After brainstorming with store managers and IT application owners, my team and I got to a clear definition of how to measure performance: “uptime” (i.e., application availability to store owners). We collected product specifications and created new data integrations and pipelines to allow us to efficiently precompute the metric. I subsequently designed the reporting product that clearly explained the “what, why, and how” of the calculation. I made the product’s information actionable by layering on explanatory metrics for our users after finding that the static nature of the “uptime” metric (i.e., it’s a simple “rating”) wasn’t enough. By providing root cause data of any out-of-the-ordinary events, the information then became actionable.
Test & Iterate
Insight #1 The singular “uptime” metric store managers and IT application owners originally wanted was not actionable in it of itself; context around the number was needed in order for the metric to be useful.
Problem: We quickly created our MVP and got it out to a test group of store managers and IT product owners to receive feedback. We found that V1 of the new reporting tool met their need for a reliable, standardized, and centralized view of “uptime”; however, we found what they actually needed was a tool that told them whether their uptime metric was good or bad in order to take action. Through our interviews with them, we found that comparing the current day metric against previous performance would enable them to judge their performance. Due to the seasonality of retail, it did not suffice to compare the current metric against the previous month’s performance, and thus we needed to provide them with the right views of the historical data rather than dumping it all in haphazardly.

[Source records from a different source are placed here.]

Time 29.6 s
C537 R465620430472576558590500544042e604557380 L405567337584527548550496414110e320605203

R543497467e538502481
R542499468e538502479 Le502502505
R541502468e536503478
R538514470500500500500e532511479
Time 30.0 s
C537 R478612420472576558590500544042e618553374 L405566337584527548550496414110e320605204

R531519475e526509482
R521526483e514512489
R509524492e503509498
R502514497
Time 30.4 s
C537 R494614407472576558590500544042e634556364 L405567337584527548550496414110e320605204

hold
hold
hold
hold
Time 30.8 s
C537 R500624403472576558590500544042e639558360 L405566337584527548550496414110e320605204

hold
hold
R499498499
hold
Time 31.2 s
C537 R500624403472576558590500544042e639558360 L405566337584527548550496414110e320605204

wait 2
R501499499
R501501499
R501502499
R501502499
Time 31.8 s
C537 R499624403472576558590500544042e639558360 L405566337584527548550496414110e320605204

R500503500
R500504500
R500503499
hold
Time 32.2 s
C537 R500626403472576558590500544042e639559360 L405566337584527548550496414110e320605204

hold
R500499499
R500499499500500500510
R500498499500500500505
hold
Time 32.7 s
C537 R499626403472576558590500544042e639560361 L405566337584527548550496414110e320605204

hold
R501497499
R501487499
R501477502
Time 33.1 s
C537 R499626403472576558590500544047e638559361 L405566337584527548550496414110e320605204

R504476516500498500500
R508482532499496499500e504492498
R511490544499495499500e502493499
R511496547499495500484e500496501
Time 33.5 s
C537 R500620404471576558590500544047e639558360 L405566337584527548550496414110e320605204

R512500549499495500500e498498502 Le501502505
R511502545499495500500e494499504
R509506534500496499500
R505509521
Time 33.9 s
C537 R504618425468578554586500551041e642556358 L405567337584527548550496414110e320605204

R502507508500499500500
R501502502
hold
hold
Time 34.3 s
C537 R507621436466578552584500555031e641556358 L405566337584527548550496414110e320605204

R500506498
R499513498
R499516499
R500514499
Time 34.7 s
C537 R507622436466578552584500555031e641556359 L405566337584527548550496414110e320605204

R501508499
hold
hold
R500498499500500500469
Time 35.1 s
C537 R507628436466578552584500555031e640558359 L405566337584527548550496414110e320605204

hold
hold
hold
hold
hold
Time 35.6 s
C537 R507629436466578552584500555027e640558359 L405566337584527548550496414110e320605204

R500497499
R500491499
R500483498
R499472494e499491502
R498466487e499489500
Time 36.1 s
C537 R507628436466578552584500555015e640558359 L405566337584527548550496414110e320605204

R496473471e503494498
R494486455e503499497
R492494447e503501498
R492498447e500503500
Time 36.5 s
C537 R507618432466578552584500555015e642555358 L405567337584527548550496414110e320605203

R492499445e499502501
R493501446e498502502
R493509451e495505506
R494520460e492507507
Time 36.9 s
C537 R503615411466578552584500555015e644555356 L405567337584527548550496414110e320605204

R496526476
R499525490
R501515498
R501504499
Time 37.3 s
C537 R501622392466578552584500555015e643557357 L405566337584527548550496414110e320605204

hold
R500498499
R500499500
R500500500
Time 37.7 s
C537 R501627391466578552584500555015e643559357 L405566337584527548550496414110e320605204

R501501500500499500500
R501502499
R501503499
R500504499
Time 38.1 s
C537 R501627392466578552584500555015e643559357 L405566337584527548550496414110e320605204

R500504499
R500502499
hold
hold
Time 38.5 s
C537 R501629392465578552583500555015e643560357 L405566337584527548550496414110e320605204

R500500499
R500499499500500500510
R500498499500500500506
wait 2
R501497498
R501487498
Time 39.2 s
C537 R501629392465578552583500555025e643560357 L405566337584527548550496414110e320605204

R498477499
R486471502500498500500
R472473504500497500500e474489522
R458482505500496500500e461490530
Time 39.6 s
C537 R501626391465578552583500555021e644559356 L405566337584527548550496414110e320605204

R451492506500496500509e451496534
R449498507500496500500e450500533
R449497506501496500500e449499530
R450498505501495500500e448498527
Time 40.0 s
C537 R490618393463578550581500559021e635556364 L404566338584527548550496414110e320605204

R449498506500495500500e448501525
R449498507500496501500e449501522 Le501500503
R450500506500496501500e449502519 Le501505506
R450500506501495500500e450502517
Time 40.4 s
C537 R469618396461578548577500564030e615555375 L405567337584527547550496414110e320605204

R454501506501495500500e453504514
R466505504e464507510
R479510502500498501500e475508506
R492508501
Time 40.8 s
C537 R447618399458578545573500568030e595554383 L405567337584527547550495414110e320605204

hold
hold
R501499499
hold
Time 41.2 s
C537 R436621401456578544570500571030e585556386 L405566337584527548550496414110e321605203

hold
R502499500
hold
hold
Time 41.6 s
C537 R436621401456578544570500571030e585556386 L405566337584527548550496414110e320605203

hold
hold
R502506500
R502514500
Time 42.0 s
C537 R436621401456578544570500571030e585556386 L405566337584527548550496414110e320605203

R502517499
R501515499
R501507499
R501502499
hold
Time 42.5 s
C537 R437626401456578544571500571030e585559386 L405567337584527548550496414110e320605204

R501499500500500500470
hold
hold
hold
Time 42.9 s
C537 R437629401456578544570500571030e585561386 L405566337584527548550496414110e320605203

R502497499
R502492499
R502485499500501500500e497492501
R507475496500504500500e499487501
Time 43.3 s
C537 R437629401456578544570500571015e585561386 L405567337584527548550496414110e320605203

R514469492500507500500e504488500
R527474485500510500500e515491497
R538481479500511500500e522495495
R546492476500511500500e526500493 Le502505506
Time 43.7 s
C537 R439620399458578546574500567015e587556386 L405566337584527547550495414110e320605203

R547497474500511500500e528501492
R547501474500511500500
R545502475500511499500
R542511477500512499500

Solution: Our solve was to introduce a “trend indicator” that provided a year-over-year comparison of their performance. The indicator immediately pulled out the insight of whether they were performing well or not while eliminating other historical but less useful performance data that would confuse them. Users appreciated how our product gave them context to the number on the page and made the data actionable.
Insight #2 Users distrusted the uptime metric that they were being shown as it was not nuanced enough to represent the severity of the issues they had experienced in real life.
Problem: As I tested V2 of the product with users, I still found that users fundamentally mistrusted the data. This distrust was not unwarranted. If, for example, there was a short outage that prevented store owners from selling during a peak sales season (e.g, Black Friday) but the rest of the month went smoothly, the uptime score would show a close to 100% score. To the store owners who felt the pain of the outage, it was easy to immediately write off the number as incorrect because there was no way they’d score the performance of the application at ~100%. It became clear that users needed to be able to investigate what they believed to be irregularities in order to properly judge application performance.
Solution: Because the distrust stemmed from a familiarity with the pain that outages caused, we realized that there was importance in giving store owners visual confirmation that the outages they had experienced were incorporated into each month's assessment. By including additional metrics around the quantity of outages as well as a full outage record, we created a reporting product that gained user trust. Users were reassured that our product captured their felt experiences and were being accounted for. While we had to compromise some of the visual tidiness V1 provided, we prioritized the additional information because it drove trust and thus usage.
Results
Our reporting product accomplished two goals aimed at solving problems for the (1) IT application managers and (2) Gap application users (e.g., store managers). IT application managers could now properly assess the performance of their products leading to systematic changes when needed to ensure optimal delivery of their applications to store managers. Additionally, the tool reduced the previously immense reporting time and energy load that they had to do, which allowed them to focus on actually working on their applications.
Application users could consequently trust their systems and not worry about failures that may impact their ability to hit their quotas.
Our product accomplished these goals first by turning multiple disparate and inconsistent reports into a single easy-to-navigate dashboard and second by layering on key trend indicators and text-based contextual descriptors to immediately call to attention problem areas.
This resulted in:
User base grew 8x
70% decrease in time spent analyzing uptime